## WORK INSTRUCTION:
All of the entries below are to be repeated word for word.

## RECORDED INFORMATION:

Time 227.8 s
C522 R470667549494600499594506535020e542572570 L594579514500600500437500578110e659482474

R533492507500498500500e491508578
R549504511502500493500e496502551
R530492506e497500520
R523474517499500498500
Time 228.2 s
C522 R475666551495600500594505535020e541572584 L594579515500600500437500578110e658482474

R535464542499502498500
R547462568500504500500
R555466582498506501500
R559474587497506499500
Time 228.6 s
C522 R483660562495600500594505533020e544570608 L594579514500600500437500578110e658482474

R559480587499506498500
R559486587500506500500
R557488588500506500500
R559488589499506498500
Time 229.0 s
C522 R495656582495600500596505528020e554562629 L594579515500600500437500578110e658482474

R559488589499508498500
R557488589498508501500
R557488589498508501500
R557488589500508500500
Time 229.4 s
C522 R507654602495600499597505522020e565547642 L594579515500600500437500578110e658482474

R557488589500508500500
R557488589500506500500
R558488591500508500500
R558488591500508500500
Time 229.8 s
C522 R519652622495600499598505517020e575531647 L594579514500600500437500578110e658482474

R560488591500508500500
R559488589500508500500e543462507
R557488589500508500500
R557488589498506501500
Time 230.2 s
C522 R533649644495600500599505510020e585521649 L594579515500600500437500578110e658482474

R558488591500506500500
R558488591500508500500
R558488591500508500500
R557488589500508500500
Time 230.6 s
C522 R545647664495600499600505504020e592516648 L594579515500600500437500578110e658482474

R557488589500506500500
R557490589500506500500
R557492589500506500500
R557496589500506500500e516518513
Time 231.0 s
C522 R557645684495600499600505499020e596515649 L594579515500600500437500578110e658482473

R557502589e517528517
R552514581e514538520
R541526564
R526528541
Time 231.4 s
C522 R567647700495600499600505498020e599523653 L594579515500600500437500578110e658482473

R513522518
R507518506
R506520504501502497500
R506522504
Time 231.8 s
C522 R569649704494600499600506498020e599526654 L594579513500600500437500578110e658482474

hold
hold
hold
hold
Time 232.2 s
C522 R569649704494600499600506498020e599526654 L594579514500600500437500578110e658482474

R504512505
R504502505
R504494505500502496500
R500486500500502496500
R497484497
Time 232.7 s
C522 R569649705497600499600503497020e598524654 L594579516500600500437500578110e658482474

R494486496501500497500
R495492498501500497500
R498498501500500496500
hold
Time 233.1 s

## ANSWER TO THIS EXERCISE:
Time 227.8 s
C522 R470667549494600499594506535020e542572570 L594579514500600500437500578110e659482474

R533492507500498500500e491508578
R549504511502500493500e496502551
R530492506e497500520
R523474517499500498500
Time 228.2 s
C522 R475666551495600500594505535020e541572584 L594579515500600500437500578110e658482474

R535464542499502498500
R547462568500504500500
R555466582498506501500
R559474587497506499500
Time 228.6 s
C522 R483660562495600500594505533020e544570608 L594579514500600500437500578110e658482474

R559480587499506498500
R559486587500506500500
R557488588500506500500
R559488589499506498500
Time 229.0 s
C522 R495656582495600500596505528020e554562629 L594579515500600500437500578110e658482474

R559488589499508498500
R557488589498508501500
R557488589498508501500
R557488589500508500500
Time 229.4 s
C522 R507654602495600499597505522020e565547642 L594579515500600500437500578110e658482474

R557488589500508500500
R557488589500506500500
R558488591500508500500
R558488591500508500500
Time 229.8 s
C522 R519652622495600499598505517020e575531647 L594579514500600500437500578110e658482474

R560488591500508500500
R559488589500508500500e543462507
R557488589500508500500
R557488589498506501500
Time 230.2 s
C522 R533649644495600500599505510020e585521649 L594579515500600500437500578110e658482474

R558488591500506500500
R558488591500508500500
R558488591500508500500
R557488589500508500500
Time 230.6 s
C522 R545647664495600499600505504020e592516648 L594579515500600500437500578110e658482474

R557488589500506500500
R557490589500506500500
R557492589500506500500
R557496589500506500500e516518513
Time 231.0 s
C522 R557645684495600499600505499020e596515649 L594579515500600500437500578110e658482473

R557502589e517528517
R552514581e514538520
R541526564
R526528541
Time 231.4 s
C522 R567647700495600499600505498020e599523653 L594579515500600500437500578110e658482473

R513522518
R507518506
R506520504501502497500
R506522504
Time 231.8 s
C522 R569649704494600499600506498020e599526654 L594579513500600500437500578110e658482474

hold
hold
hold
hold
Time 232.2 s
C522 R569649704494600499600506498020e599526654 L594579514500600500437500578110e658482474

R504512505
R504502505
R504494505500502496500
R500486500500502496500
R497484497
Time 232.7 s
C522 R569649705497600499600503497020e598524654 L594579516500600500437500578110e658482474

R494486496501500497500
R495492498501500497500
R498498501500500496500
hold
Time 233.1 s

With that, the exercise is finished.